For compliance with the IMO Tier III NOx emission standard, the allowable NOx emission limits depend on the engine’s rated speed (n, in rpm), as specified in Regulation 13 of MARPOL Annex VI: 3.4 g/kWh for n < 130 rpm, 9·n^−0.2 g/kWh for 130 ≤ n < 2000 rpm, and 2.0 g/kWh for n ≥ 2000 rpm for ships operating in designated NOx Emission Control Areas (ECAs) under Tier III conditions [3]. Based on these limits, required NO conversion efficiencies were estimated for representative engine-out NOx levels typical of low-, medium-, and high-speed marine engines to determine the NOx reduction needed to satisfy Tier III, with practical design targets generally in the range of approximately 80–85% NO conversion to ensure compliance under varying operating conditions. Also, it is worth mentioning that, to isolate the pure aerodynamic effects of catalyst staging on flow uniformity, the present study assumed perfect upstream mixing with a fixed Ammonia-to-${\mathrm{N}\mathrm{O}}_{\mathrm{X}}$ Ratio (ANR) of 1.0. Evaluations of variable ${\mathrm{N}\mathrm{H}}_3/\mathrm{N}\mathrm{O}$ ratios and potential ammonia slip are beyond the scope of this study but remain critical subjects for future research under real-world operational variations. In future studies, flow diagnostic techniques such as LDA or PIV will be considered to measure mean velocity distributions and turbulence levels upstream and downstream of the catalyst, thereby providing experimental cross-validation of the CFD-predicted flow uniformization effects and improving the reliability of staging design guidelines toward industrial-scale implementation.

5. Conclusions

This study numerically investigated the NO removal performance of a staged catalyst substrate employed in an industrial marine after-treatment system. The computational domain was developed based on a lab-scale experimental apparatus used for pressure drop measurements, serving as a digital twin to accurately represent the staged catalyst configuration prior to its application in full-scale industrial SCR reactors. The results demonstrate that flow uniformity, governed by catalyst staging and inlet velocity, plays a crucial role in NO reduction performance. The case with a single substrate positioned at the first slot achieved a conversion of 69.8%, whereas relocating the substrate downstream to the second slot increased the conversion to 76.3%. This improvement is attributed to enhanced flow uniformity resulting from a sufficiently developed flow field before the catalyst.
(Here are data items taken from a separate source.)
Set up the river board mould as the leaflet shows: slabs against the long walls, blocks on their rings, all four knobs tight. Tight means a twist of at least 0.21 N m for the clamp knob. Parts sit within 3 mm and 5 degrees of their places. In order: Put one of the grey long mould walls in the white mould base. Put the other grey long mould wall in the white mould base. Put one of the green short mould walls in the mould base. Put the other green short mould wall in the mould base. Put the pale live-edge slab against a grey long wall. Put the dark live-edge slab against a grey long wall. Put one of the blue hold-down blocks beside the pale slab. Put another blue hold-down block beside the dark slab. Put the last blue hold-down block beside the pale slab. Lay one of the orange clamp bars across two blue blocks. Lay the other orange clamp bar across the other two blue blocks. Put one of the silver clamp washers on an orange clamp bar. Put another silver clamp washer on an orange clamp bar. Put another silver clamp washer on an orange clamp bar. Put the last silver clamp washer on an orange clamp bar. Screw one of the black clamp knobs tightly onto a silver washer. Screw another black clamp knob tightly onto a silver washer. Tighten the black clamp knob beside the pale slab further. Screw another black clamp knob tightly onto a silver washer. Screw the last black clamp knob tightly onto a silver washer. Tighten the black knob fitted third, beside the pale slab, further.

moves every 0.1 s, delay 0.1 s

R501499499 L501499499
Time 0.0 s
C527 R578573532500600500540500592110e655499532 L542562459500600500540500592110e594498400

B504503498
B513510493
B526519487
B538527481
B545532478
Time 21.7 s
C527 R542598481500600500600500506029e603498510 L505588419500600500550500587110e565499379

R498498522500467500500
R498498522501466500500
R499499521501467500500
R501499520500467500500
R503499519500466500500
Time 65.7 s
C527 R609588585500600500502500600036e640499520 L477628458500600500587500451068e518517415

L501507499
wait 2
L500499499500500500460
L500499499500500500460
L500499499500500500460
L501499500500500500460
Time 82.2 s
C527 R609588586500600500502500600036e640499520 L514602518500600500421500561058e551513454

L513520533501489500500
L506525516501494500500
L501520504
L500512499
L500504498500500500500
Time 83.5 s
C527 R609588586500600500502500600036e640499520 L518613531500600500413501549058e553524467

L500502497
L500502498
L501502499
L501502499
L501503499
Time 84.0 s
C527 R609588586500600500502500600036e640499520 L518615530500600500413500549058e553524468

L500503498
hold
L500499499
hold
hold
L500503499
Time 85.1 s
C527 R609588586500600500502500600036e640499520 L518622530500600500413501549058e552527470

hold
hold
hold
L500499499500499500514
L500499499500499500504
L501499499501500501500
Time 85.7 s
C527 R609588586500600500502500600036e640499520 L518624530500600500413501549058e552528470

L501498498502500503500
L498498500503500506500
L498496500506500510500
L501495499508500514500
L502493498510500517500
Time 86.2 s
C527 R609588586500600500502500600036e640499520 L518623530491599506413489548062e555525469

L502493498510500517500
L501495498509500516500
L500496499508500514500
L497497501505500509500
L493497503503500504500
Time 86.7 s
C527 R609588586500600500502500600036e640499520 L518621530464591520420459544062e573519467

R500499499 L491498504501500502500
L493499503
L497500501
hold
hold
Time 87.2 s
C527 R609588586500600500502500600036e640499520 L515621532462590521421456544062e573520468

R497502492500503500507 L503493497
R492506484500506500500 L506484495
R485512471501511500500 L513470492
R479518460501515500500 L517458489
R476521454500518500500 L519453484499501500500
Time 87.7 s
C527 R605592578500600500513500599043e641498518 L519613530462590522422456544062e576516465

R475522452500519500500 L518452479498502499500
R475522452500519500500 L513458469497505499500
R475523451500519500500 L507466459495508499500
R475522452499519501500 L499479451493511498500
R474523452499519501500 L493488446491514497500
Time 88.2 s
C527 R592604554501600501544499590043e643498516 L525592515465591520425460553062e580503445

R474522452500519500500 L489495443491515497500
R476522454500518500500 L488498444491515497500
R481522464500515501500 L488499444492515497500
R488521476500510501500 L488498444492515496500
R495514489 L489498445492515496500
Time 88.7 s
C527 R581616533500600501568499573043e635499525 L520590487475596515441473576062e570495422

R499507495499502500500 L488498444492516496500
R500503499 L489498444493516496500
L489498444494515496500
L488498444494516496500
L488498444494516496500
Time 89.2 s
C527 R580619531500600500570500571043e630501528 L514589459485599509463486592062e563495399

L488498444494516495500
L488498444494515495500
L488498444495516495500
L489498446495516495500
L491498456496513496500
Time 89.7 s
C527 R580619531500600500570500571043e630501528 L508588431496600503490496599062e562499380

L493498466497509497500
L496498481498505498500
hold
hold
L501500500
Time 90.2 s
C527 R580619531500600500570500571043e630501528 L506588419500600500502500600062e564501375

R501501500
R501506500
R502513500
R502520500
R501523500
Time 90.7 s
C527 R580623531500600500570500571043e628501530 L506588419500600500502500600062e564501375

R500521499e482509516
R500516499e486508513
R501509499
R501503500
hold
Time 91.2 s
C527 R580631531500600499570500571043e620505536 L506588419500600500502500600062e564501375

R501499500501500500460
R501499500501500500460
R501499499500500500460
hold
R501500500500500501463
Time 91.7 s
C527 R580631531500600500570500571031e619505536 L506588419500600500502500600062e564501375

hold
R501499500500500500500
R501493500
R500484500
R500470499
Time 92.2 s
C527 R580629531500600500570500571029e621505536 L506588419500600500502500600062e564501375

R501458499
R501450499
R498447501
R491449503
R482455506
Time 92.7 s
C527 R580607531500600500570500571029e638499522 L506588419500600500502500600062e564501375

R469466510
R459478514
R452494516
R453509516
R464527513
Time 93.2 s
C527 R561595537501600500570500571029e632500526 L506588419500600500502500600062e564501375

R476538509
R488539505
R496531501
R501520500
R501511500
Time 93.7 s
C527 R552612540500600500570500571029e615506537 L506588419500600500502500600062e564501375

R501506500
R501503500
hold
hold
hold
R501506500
The use of a two-stage catalyst configuration further increased the conversion to 85.3%. Additionally, decreasing the inlet velocity led to an increase in residence time, resulting in a maximum conversion of 95.3%. Furthermore, the findings indicate that localized radial rearrangement of the catalyst and the optimization of catalyst staging can be effectively implemented depending on the operating conditions. These results highlight that, in addition to catalyst and reaction process development, the optimization of flow characteristics is a critical factor in enhancing SCR system performance. Overall, this study provides practical guidance for the design of staged catalyst configurations in industrial-scale marine SCR reactors.